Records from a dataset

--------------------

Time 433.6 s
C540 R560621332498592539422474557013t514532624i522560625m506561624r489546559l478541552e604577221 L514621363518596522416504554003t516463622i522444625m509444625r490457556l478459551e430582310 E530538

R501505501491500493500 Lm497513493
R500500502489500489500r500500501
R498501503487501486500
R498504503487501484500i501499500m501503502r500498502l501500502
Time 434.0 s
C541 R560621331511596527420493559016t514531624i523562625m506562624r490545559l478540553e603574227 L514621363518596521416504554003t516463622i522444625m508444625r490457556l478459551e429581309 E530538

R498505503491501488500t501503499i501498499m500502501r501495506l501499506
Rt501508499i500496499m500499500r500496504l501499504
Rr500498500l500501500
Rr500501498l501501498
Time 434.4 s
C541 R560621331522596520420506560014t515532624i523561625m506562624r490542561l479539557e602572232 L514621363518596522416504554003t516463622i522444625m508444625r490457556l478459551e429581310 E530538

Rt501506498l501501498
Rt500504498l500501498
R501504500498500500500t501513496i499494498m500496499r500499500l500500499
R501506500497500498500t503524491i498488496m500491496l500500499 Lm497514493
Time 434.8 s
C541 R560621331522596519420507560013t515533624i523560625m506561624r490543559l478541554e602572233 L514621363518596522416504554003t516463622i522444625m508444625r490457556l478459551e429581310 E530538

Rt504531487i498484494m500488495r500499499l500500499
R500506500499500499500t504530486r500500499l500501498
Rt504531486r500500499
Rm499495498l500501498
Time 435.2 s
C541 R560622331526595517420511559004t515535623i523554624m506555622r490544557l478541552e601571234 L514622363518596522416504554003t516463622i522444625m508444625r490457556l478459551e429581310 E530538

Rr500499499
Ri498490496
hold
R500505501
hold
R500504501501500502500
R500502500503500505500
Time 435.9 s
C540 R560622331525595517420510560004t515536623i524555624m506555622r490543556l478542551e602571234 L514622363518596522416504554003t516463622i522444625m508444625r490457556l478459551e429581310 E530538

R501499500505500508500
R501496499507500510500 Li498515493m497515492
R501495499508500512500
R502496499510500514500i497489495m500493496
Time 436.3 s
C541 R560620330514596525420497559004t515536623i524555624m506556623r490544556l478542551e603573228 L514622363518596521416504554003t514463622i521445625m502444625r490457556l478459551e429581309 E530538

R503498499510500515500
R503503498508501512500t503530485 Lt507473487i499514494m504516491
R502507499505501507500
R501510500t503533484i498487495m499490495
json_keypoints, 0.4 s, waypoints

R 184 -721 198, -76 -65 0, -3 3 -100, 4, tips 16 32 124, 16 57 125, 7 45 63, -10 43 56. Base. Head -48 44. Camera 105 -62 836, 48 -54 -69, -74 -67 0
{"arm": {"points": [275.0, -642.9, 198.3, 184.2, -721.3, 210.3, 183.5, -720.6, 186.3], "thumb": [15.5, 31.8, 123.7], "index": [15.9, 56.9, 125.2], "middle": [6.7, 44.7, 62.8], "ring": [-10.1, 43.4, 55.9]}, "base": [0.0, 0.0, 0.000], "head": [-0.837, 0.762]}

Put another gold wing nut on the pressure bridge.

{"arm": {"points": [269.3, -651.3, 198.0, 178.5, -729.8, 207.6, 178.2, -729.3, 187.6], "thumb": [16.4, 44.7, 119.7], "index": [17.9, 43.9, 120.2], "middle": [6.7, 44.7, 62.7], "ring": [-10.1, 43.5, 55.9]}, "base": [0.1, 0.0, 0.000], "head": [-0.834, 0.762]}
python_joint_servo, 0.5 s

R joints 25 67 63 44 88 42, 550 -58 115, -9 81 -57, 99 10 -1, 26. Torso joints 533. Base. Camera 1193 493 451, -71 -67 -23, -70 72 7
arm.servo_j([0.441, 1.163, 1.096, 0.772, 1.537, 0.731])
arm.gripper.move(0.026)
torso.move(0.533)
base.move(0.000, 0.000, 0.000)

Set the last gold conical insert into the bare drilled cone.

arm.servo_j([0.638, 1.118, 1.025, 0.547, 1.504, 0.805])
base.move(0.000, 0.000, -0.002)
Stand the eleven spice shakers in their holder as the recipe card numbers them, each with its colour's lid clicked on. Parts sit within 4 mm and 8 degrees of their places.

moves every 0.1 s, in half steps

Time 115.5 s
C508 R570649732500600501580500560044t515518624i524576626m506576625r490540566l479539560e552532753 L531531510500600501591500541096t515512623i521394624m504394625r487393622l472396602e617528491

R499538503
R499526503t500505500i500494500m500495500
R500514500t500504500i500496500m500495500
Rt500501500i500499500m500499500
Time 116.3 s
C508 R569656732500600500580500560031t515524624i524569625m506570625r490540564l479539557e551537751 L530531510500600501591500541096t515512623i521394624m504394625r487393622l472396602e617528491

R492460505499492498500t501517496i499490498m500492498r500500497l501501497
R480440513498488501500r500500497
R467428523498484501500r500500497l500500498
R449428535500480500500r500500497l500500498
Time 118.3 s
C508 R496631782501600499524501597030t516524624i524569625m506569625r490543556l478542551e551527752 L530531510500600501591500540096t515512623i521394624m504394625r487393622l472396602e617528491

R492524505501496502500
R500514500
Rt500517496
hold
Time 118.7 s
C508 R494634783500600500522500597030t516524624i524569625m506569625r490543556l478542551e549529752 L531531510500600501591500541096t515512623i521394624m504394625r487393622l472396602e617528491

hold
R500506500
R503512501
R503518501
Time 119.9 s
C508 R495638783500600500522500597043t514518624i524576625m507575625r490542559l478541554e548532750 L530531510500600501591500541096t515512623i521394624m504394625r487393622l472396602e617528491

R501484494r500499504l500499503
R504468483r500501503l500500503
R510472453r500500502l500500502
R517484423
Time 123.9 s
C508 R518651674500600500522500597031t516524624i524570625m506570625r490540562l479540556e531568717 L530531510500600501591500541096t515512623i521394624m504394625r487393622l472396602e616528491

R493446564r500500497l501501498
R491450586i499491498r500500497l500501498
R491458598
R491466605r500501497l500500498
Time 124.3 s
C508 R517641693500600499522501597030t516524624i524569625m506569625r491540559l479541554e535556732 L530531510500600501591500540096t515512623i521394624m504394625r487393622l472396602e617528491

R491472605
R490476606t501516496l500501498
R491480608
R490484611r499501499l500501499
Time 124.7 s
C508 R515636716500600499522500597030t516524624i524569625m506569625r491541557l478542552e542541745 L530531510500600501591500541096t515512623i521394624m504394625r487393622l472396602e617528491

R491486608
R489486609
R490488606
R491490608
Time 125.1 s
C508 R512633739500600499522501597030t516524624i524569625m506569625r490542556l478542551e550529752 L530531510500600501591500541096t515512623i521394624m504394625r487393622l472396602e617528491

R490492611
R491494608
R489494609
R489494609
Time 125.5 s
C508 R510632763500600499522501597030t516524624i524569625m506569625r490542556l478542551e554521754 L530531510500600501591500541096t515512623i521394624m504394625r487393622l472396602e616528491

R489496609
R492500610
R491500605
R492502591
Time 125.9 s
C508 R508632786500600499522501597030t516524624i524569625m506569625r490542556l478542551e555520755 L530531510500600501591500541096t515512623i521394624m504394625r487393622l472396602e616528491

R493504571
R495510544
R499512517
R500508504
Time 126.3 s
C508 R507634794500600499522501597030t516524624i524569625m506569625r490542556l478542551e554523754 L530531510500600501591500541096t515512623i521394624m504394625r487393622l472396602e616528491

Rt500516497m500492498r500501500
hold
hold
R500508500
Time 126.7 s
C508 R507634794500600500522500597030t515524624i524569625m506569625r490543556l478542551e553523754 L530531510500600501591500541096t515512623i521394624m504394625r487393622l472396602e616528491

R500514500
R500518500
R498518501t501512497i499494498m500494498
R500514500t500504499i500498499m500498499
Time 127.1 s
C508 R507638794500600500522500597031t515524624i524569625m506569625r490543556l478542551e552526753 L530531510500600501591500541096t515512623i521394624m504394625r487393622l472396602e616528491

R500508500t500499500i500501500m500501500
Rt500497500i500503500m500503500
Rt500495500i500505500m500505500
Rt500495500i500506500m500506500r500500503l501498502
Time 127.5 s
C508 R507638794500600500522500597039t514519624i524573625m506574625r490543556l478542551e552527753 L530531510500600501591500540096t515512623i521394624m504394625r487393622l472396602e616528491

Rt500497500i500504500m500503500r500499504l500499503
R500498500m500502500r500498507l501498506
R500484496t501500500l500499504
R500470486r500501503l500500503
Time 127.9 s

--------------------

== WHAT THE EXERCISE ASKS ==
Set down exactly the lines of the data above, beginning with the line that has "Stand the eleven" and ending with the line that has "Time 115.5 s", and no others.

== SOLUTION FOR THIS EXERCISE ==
Stand the eleven spice shakers in their holder as the recipe card numbers them, each with its colour's lid clicked on. Parts sit within 4 mm and 8 degrees of their places.

moves every 0.1 s, in half steps

Time 115.5 s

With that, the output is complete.